In an apparent effort to destroy what is left of the Republican Party’s barely-remaining credibility, Arizona primary voters are apparently split between recently-pardoned Sheriff Joe Arpaio, state Senator Kelli Ward, and Rep. Martha McSally. McSally is a retired Air Force Colonel who recently joined the House; she’s voted with President Trump 100% of the time, as well as with the Republican Party 96% of the time. She’s pro-life, she’s hawkish on foreign policy, and she has a good record of gaining co-sponsors from the other side of the aisle. Her drawback for primary voters: she didn’t openly endorse Trump in 2016.
Now, here are her opponents.
Arpaio was recently pardoned by President Trump after being convicted of ignoring a court order to stop racially profiling. If you think that sentence was unjust, there’s plenty more to dislike about Arpaio’s candidacy, as Jon Gabriel points out: his office failed to investigate hundreds of sex crimes, had journalists arrested, tried to charge political opponents, burned down a house and killed a dog in a search for illegal weapons that weren’t found, and wasted hundreds of millions of dollars. There’s a reason Arpaio lost his last sheriff’s race in the same election Trump won the state. He’s also a birther, for good measure.
Then there’s Ward. While Ward has been slandered as a chemtrail conspiracy theorist (not true), she did get herself in hot water last year for suggesting that John McCain would die after his cancer announcement, and that he should therefore should step down from his seat in her favor; she also said that McCain was “directly responsible for the rise of ISIS.” She’s got her support for Trump going for her — she’s tied herself to Trump in nearly every appearance. She was a Steve Bannon project until his career implosion. She ran against McCain in a primary in 2016 and lost to him by some 11 points. A poll last month shows her losing to Democrat Krysten Sinema by 7 points.

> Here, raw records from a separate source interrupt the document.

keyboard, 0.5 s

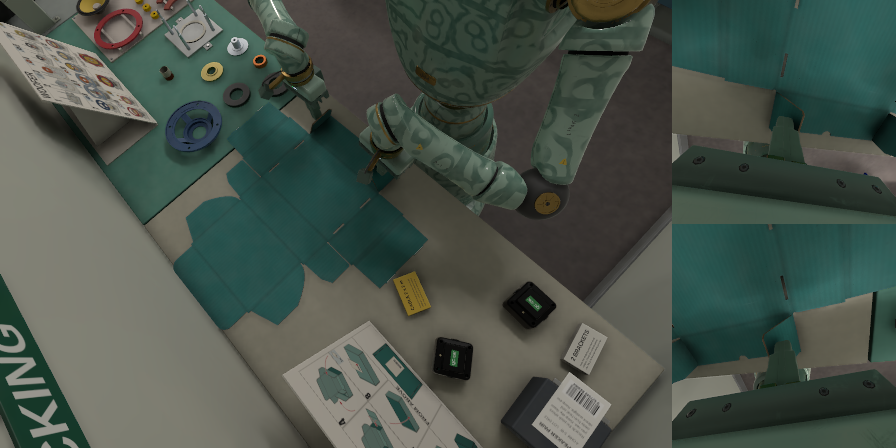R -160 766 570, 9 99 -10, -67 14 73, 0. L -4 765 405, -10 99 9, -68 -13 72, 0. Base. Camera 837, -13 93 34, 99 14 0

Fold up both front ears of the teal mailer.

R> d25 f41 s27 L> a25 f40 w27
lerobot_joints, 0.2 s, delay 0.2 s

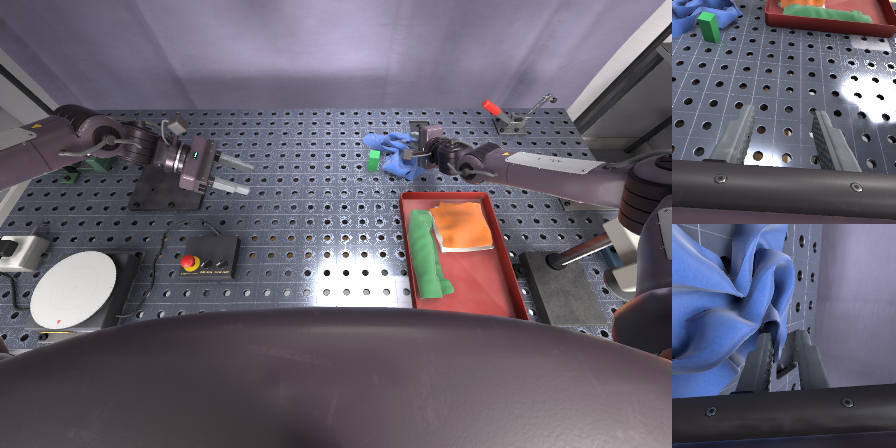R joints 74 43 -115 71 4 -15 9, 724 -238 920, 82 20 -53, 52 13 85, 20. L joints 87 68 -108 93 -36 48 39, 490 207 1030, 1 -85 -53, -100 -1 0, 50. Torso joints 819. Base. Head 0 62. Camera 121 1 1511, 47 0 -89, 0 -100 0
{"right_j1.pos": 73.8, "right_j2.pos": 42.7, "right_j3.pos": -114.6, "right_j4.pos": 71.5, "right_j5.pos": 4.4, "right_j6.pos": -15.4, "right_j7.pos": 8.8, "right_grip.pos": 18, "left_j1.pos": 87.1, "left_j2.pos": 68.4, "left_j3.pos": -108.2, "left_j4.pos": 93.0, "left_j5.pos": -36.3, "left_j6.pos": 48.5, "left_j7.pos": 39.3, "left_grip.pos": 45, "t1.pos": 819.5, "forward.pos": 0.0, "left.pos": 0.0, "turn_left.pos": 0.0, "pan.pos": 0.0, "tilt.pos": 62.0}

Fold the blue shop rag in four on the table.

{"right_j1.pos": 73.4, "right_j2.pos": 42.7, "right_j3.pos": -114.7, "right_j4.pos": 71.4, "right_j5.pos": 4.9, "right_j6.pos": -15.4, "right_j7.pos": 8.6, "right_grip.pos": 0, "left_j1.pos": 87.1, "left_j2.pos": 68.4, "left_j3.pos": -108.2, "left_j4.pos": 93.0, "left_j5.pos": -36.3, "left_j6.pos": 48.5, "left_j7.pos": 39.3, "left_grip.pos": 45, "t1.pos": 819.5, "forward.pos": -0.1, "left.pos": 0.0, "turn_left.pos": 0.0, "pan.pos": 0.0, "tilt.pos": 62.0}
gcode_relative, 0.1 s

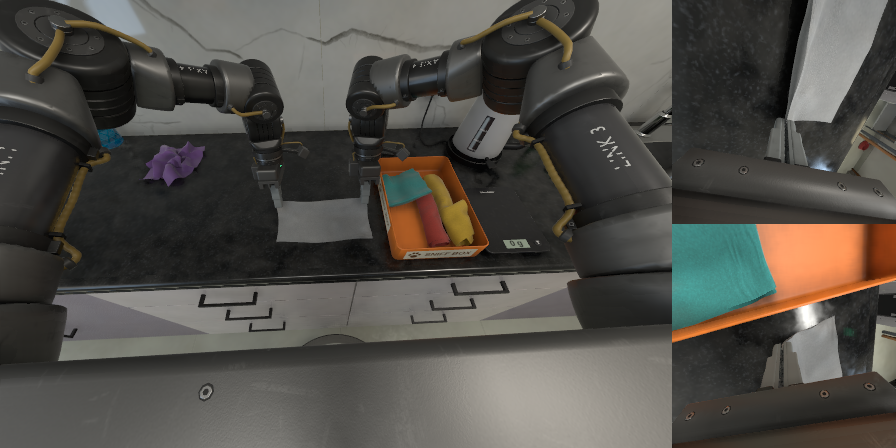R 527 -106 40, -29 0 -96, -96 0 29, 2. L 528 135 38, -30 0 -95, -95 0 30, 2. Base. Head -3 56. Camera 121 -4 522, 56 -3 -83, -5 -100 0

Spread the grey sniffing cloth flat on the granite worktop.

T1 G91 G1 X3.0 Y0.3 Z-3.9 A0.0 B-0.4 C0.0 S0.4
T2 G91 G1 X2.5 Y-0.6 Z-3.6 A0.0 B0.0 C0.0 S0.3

So, based on these descriptions, you’d figure that McSally would lead the race, followed by Ward, followed by Arpaio. Instead, the three are in a statistical dead heat, with McSally at 31%, Arpaio at 29%, and Ward at 25%.
After the humiliation of the Roy Moore and the nearly-impossible accomplishment of handing an Alabama Senate seat to Democrats, doing the same with Arpaio should be unthinkable.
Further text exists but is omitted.